Изменить стиль страницы

«Кремль» упоминается и в других письмах Яру в таких выражениях, в каких Клюев не говорил и не писал ни об одном своём произведении.

«…Иногда собираюсь с рассудком и становится понятным, что меня нужно поддержать первое время, авось мои тяжёлые крылья, сейчас влачащиеся по земле, я смогу приподнять. Моя муза, чувствую, не выпускает из своих тонких перстов своей славянской свирели. Я написал, хотя и сквозь кровавые слёзы, но звучащую и пламенную поэму. Пришлю её тебе. Отдай перепечатать на машинке, без опечаток и искажений, со всей тщательностью и усердием, а именно так, как были напечатаны стихи, к титульному листу которых ты собственноручно приложил мой портрет, писанный в Вятке на берегу с цветами в руках — помнишь? Вот только такой и должна быть перепечатка моей новой поэмы… Прошу тебя запомнить это и потрудись для моей новой поэмы, на которую я возлагаю большие надежды. Это самое искреннейшее и высоко зовущее моё произведение. Оно написано не для гонорара и не с ветра, а оправдано и куплено ценой крови и страдания. Но всё, повторяю, зависит от того, как его преподнести чужим, холодным глазам…»

«…Быть может, скоро кончится путь мой земной, а пока жив я — потрудись устроить мою поэму „Кремль“, ибо такие вещи достойны всяческого внимания и могут быть созданы только в раю или на эшафоте, раз за жизнь поэта.
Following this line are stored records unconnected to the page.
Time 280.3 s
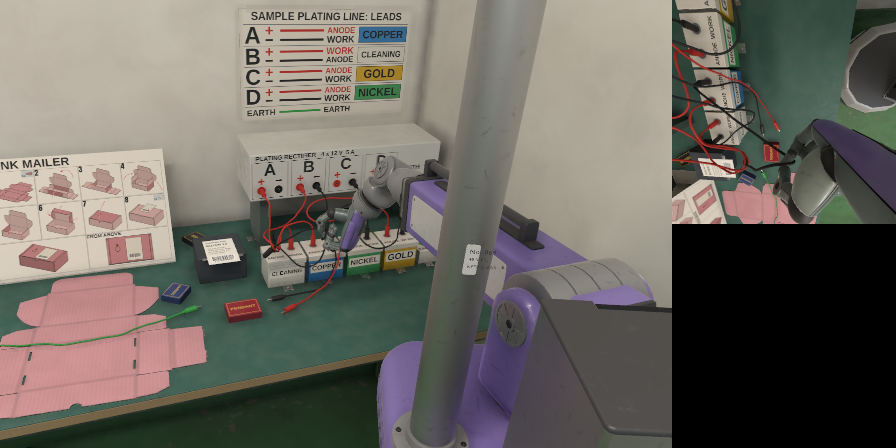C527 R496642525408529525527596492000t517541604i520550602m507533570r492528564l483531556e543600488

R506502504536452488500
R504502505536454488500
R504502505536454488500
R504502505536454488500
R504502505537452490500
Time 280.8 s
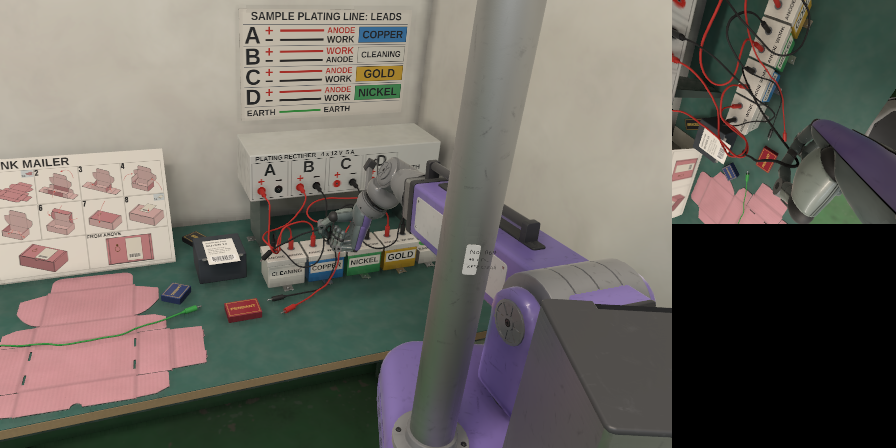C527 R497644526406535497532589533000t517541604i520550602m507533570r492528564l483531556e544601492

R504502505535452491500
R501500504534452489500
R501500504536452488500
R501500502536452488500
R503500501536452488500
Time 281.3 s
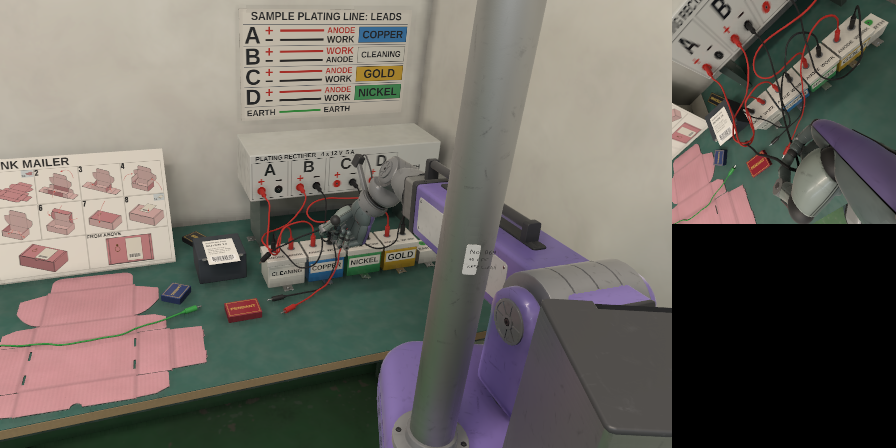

…„Кремль“ — роковое моё произведение. Ты, конечно, это понимаешь без пояснений. Не давай рукописи никому, пока не перепечатаешь. Рукопись непременно украдут, и даже продадут. Если можно, прочитай её не торопясь и не захлёбываясь, собранию поэтов и нужных людей, но ни на один час не оставляй её ни у кого на руках, чтобы не наслоилось на неё клеветы и злых мнений, что очень может мне навредить. Если какой-либо журнал захотел <бы> „Кремль“ напечатать, то договорись о гонораре по высшей ставке, так же и в отдельном издании. В моём голоде и нищете это очень важно. Ах, если бы напечатали! Я бы купил отдельную землянку, убрал бы её по-своему с пушкинским расколотым корытом — и умер бы, никого не кляня. Дитя моё, помоги! Потрудись, похлопочи!.. Но главное — ни по какой усердной просьбе и никому не давай на дом рукописи!!!»

Внимательное чтение поэмы, опубликованной лишь через почти что 70 лет после создания, убеждает в том, что опасения Николая были не напрасными.

* * *

В 1942 году, будучи в лагере для русских немецкого происхождения в Конице, в Западной Пруссии, Иванов-Разумник писал статьи для берлинской русскоязычной газеты «Новое слово». Одну из статей он посвятил персонально Клюеву. Шла там речь, в частности, и о «Кремле», с текстом которого критик познакомился через посредничество Анатолия Яра.

«Сломленный нарымской ссылкой и томской тюрьмой, …Клюев пал духом и попробовал вписаться в стан приспособившихся. В 1935 году он написал большую поэму „Кремль“, посвящённую прославлению Сталина, Молотова, Ворошилова и прочих вождей; поэма заканчивалась воплем: „Прости, иль умереть вели!“ Не знаю, дошла ли поэма „Кремль“ до властителей Кремля, но это приспособленчество не помогло Клюеву: он оставался в ссылке до конца срока, до августа 1937 года.

К слову сказать: поэзия не терпит неискренности и насилия. Вымученный „Кремль“, если бы он даже сохранился, не прибавил бы лавров в поэтический венок Клюева; а он мог и не сохраниться, как и всё поэтическое наследие Клюева этих последних годов жизни».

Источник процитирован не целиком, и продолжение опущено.